On to the main eye-catching bits of news. This week, with a scientific/technical lean:

  • Teaching LLMs to Plan: Logical Chain-of-Thought Instruction Tuning for Symbolic Planning. In this paper on LLM reasoning, a team at Stanford successfully used training data representing planning tasks and solutions to train an LLM to improve its logical planning ability. The representation of plan challenges and solutions they used was a real blast from the past: PDDL, which was created in 1998. You can find the formal technical report here. The results clearly show that formal representation can help an LLM gain greater consistency in handling complex logical challenges. My guess is, though, that to get very high accuracy on planning tasks will require adding on an actual logical reasoning engine as a tool that the LLM can call.
  • GDPval: Evaluating AI Model Performance on Real-World Economically Valuable Tasks. In this paper, OpenAI researchers carried out an extensive evaluation of LLM performance on tasks that are directly relevant to job roles held by humans in key industries today. The report starts by looking at the top 10 US industries by GDP contribution, identifying the key roles within each industry, and specifying the key tasks being carried out by experts. One of the most eye-opening parts of the paper is the final Annex, which lists the industries and roles along with estimated total remuneration for these roles. Across this (very approximately) $3-$4 trillion of annual remuneration, leading LLMs performed close to human expert level competence in many tasks. With human oversight, many of the tasks can be performed well (though in unspervised mode, there are also higher risks of critical failures). The results are very impressive, and models are still improving.

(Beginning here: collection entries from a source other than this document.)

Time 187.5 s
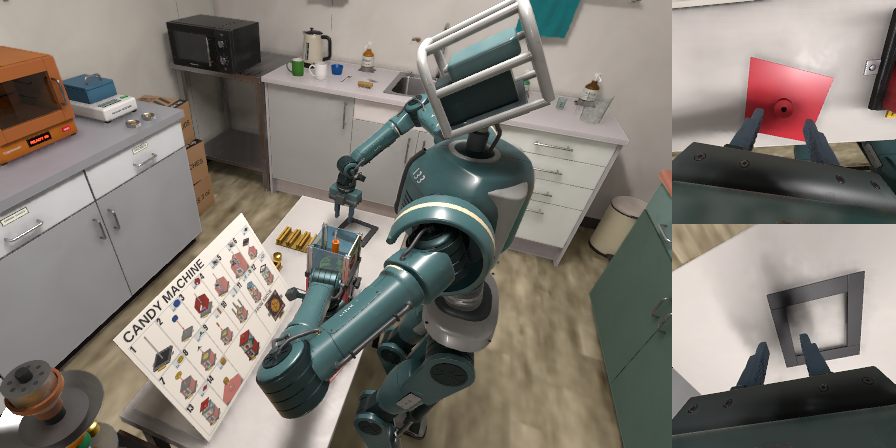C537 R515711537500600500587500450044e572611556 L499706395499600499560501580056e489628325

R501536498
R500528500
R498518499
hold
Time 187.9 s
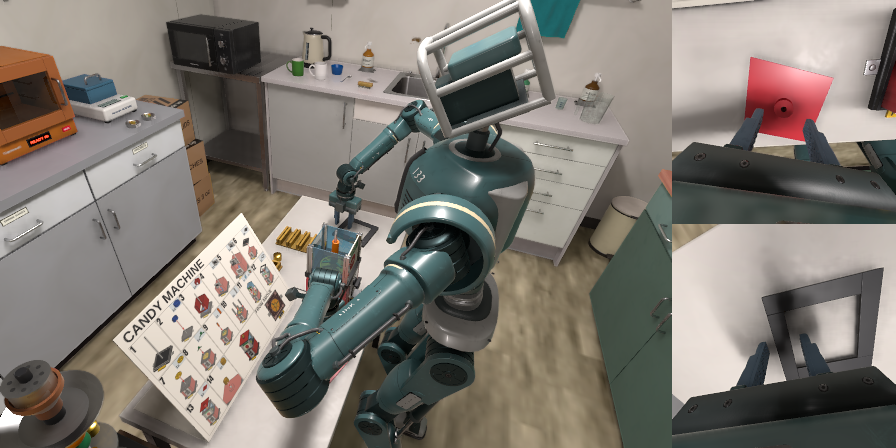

Not only that, this is raw model performance. In many industries, a multitude of startups are building scaffolding and support for tasks that should improve outcomes. The team also open-sourced a set of 220 golden task examples. With results like this, it is hard to argue that AI solutions will not be eating into human labour budgets (and not just software) quickly.
  • Analog in-memory computing attention mechanisms for fast, energy-efficient large-language models. One of the challenges with the core attention mechanism in LLM transformers is that they require constant moving of tokens in and out of GPU memory. In this paper, published in Nature, the authors describe a mechanism that makes it possible to prime attention memory and update it incrementally. In their experiments on initial model (GPT-2 class) the methods have a between a two and four order of magnitude reduction in compute latency (speed) and potentially energy usage. The results need to be validated and tried at scale, but if realized, these techniques could lead to significant efficiency gains.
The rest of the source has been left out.